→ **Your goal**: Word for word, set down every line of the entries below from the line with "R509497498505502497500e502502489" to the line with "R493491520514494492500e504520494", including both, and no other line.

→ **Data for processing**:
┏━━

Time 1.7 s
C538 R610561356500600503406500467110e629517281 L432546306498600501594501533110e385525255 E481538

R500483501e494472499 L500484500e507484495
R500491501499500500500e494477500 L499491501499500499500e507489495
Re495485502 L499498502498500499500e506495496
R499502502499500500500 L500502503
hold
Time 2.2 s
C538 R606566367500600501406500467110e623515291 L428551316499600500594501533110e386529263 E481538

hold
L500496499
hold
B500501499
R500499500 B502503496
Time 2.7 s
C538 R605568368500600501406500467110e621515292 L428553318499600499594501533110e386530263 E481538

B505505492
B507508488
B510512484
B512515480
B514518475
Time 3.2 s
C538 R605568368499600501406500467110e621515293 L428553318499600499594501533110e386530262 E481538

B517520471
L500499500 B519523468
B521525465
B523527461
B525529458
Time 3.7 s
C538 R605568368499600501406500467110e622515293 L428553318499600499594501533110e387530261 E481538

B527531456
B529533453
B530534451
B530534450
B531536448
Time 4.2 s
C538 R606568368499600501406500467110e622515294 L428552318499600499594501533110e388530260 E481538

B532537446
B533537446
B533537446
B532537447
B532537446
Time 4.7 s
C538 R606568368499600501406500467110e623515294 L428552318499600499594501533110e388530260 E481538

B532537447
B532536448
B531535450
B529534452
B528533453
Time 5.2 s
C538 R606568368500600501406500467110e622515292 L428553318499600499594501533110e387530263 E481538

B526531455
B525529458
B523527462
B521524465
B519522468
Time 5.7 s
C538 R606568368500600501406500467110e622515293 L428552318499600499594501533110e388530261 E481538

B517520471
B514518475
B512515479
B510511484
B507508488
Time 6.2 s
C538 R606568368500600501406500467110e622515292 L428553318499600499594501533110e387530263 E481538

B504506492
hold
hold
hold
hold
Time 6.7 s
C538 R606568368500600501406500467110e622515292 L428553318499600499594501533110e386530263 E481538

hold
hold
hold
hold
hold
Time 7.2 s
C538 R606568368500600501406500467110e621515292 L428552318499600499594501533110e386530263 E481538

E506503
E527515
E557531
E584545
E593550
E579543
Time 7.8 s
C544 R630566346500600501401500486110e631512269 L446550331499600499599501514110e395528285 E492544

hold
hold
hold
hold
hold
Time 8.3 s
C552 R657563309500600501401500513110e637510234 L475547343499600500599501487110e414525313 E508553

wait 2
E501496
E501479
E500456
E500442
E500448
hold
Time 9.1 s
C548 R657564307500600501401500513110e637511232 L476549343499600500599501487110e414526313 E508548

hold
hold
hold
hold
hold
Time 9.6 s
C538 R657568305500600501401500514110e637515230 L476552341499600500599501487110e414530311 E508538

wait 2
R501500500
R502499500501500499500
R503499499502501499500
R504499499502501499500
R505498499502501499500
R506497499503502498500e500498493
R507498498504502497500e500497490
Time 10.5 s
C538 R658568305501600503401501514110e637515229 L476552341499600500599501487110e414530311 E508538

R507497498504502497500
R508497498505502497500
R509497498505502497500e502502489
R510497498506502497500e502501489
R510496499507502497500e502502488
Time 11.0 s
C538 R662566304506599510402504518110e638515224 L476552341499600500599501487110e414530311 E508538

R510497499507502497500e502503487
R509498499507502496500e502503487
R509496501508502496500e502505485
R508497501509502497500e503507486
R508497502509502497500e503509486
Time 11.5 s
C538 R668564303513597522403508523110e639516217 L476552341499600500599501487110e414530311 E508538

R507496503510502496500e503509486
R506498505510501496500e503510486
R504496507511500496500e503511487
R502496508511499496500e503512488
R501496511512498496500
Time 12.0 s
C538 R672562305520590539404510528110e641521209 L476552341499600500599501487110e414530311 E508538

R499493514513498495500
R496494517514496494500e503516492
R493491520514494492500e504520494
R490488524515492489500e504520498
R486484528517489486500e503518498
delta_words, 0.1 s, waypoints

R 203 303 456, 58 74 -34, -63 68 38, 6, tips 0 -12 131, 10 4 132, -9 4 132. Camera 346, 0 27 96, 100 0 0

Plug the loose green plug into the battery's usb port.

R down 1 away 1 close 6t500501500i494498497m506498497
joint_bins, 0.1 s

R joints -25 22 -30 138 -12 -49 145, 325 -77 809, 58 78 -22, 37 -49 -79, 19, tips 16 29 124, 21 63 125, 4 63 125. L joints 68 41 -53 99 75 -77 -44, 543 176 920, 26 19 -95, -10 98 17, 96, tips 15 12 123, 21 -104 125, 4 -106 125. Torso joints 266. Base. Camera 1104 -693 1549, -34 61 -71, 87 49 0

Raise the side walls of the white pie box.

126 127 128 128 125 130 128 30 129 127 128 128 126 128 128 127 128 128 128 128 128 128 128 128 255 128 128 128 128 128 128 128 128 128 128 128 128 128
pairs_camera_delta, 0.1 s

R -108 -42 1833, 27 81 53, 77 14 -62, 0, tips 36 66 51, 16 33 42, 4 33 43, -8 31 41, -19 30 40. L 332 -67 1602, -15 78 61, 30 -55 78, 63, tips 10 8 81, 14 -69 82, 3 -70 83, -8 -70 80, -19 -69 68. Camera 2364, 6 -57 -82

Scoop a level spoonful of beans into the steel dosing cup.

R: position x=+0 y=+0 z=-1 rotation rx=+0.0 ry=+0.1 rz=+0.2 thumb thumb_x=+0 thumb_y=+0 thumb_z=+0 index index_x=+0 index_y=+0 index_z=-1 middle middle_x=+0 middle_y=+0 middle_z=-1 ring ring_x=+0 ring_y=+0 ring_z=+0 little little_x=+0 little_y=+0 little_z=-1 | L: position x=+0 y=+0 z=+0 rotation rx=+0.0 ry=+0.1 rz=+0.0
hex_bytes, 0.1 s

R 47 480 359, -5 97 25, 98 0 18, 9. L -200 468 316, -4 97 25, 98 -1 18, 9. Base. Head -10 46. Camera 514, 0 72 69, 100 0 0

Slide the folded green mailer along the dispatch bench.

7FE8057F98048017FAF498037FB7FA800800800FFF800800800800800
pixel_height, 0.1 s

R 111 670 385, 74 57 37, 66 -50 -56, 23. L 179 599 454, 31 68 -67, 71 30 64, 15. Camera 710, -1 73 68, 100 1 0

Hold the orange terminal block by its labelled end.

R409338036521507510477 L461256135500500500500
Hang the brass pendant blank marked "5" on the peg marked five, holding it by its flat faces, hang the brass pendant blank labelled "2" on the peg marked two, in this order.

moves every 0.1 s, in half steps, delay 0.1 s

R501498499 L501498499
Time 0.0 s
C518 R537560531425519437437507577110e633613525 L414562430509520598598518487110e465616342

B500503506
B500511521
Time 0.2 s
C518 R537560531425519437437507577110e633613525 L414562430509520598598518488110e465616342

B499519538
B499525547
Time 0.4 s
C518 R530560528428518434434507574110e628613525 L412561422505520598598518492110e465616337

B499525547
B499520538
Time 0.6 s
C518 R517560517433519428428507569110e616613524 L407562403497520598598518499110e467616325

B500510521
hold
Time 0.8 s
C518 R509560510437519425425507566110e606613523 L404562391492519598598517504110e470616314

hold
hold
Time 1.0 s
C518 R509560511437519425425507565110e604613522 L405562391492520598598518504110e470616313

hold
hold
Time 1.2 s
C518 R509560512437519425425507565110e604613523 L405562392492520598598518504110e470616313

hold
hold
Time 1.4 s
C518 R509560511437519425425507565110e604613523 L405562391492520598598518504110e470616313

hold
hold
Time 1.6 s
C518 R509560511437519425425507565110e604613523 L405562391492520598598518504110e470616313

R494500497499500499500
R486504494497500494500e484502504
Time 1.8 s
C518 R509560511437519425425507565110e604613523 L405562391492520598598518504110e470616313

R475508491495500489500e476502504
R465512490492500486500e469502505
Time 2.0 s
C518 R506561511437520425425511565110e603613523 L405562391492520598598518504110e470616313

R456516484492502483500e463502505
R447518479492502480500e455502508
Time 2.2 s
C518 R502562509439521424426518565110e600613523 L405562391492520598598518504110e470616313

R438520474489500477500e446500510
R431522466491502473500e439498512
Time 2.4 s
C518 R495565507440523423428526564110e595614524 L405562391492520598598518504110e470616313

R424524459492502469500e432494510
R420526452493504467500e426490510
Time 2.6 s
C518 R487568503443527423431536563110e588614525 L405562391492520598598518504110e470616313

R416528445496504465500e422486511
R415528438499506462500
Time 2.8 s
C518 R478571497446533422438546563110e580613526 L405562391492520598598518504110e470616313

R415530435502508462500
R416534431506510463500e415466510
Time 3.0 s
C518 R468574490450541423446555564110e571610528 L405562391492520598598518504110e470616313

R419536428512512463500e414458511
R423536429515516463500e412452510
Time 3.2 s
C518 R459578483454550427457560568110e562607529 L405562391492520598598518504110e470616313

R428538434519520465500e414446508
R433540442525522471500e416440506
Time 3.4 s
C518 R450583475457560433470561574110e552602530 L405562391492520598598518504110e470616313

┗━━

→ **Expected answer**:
R509497498505502497500e502502489
R510497498506502497500e502501489
R510496499507502497500e502502488
Time 11.0 s
C538 R662566304506599510402504518110e638515224 L476552341499600500599501487110e414530311 E508538

R510497499507502497500e502503487
R509498499507502496500e502503487
R509496501508502496500e502505485
R508497501509502497500e503507486
R508497502509502497500e503509486
Time 11.5 s
C538 R668564303513597522403508523110e639516217 L476552341499600500599501487110e414530311 E508538

R507496503510502496500e503509486
R506498505510501496500e503510486
R504496507511500496500e503511487
R502496508511499496500e503512488
R501496511512498496500
Time 12.0 s
C538 R672562305520590539404510528110e641521209 L476552341499600500599501487110e414530311 E508538

R499493514513498495500
R496494517514496494500e503516492
R493491520514494492500e504520494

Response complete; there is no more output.